May 9, 2008
100 Years Ago in the forward
Last year, 17-year-old Esther Sheffer fell in love with Harry Chofetz, who won her heart with his good looks and fine speech. After he promised to make her the happiest girl in the world, she agreed to marry him. Seven months after the wedding, Harry disappeared, leaving poor Esther pregnant and penniless. After she gave birth, the nuns at the hospital asked that she leave the child with them, but she refused. She tried to raise the baby on her own, and was taken in by a poor family that could not support her. She asks that readers of the Forward take pity on her and her baby son, whom she wants to give up for adoption. She also desperately needs a job: Her previous employment was at a ladies shirtwaist shop.

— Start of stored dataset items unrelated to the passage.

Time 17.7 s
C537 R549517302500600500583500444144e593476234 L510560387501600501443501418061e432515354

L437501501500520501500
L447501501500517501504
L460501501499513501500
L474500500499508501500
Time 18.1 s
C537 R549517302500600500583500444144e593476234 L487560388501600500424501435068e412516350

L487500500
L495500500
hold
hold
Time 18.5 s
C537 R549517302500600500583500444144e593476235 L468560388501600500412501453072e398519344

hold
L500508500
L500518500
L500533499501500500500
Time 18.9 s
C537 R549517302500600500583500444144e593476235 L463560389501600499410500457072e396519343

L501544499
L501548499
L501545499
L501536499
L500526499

75 Years Ago in the forward
In a huge show of anti-fascist unity, more than 75,000 people demonstrated at Manhattan’s Union Square for the annual May 1 Labor Day festivities. It was a massive demonstration on the part of unions and socialists in support of organized labor and socialist ideals and against poverty, exploitation, war and capitalist reaction. Most of all, the huge demonstration stood in firm opposition to Hitler and to German fascism. Demonstrators packed the square to hear such speakers as Abraham Cahan, Norman Thomas and David Dubinsky, among others. All the speakers received huge ovations.

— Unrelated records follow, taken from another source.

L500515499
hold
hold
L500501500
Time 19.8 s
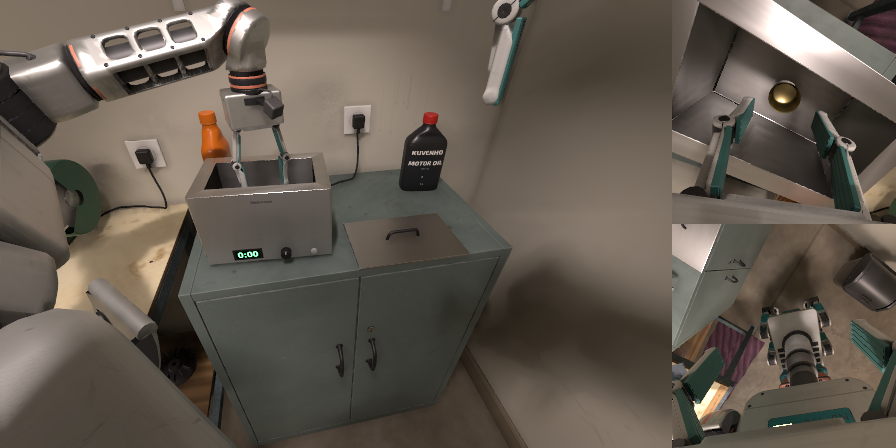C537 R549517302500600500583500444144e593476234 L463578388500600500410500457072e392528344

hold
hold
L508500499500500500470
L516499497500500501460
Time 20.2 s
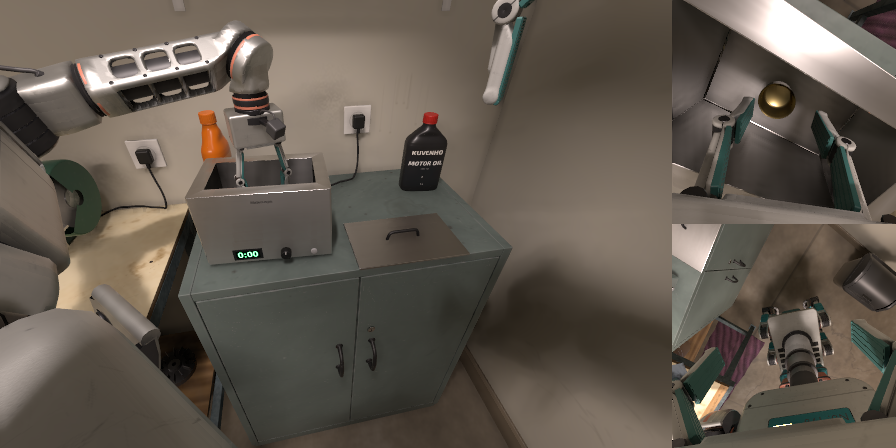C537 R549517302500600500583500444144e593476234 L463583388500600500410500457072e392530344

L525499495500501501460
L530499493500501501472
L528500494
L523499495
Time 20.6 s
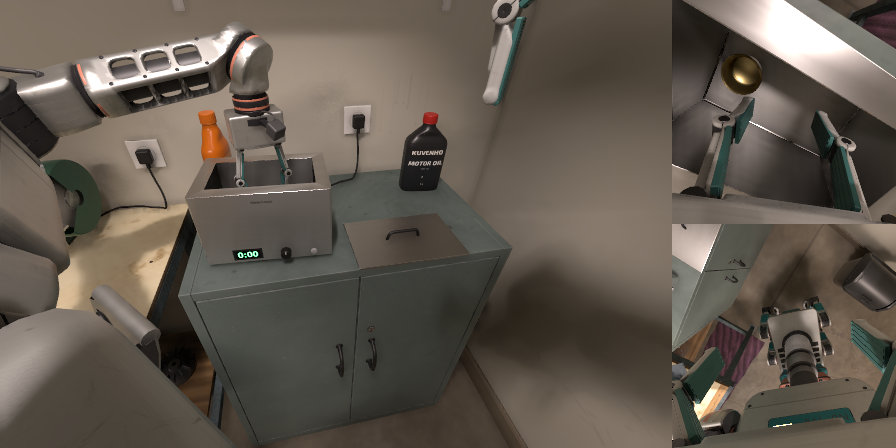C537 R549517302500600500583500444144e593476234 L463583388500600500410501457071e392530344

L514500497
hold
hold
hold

At a lecture at Manhattan’s Town Hall Theatre, American writer Ellery Walter, who recently returned from a trip to Europe, downplayed the suffering of Jews under Hitler in Germany, saying that threats and attacks on Jews there were “bunk.” Numerous members of the audience were furious, among them the secretary of the delegation from the American Jewish Congress to the Peace Conference, Bernard Richards, who immediately began to heckle Walter. After a few moments of silence, Walter tried to defend his remarks by saying that he stands firmly opposed to antisemitism and that its recent spread in Germany was an echo of medieval times.
50 Years Ago in the forward
At a meeting this week in Jacksonville, Fla., mayors from 29 southern cities decided to pool their resources in order to find the hate group that has been bombing synagogues, Jewish centers and black schools and organizations around the southern region of the United States. The meeting is the first of its kind, and Jacksonville police decided to call it after the bombing not only of a local Jewish center but also a school run by blacks. Over the past year, there have been 45 bombings of Jewish and black organizations. While it is clear that these terror attacks have a pattern, the FBI has thus far refused to get involved in the search for the perpetrators.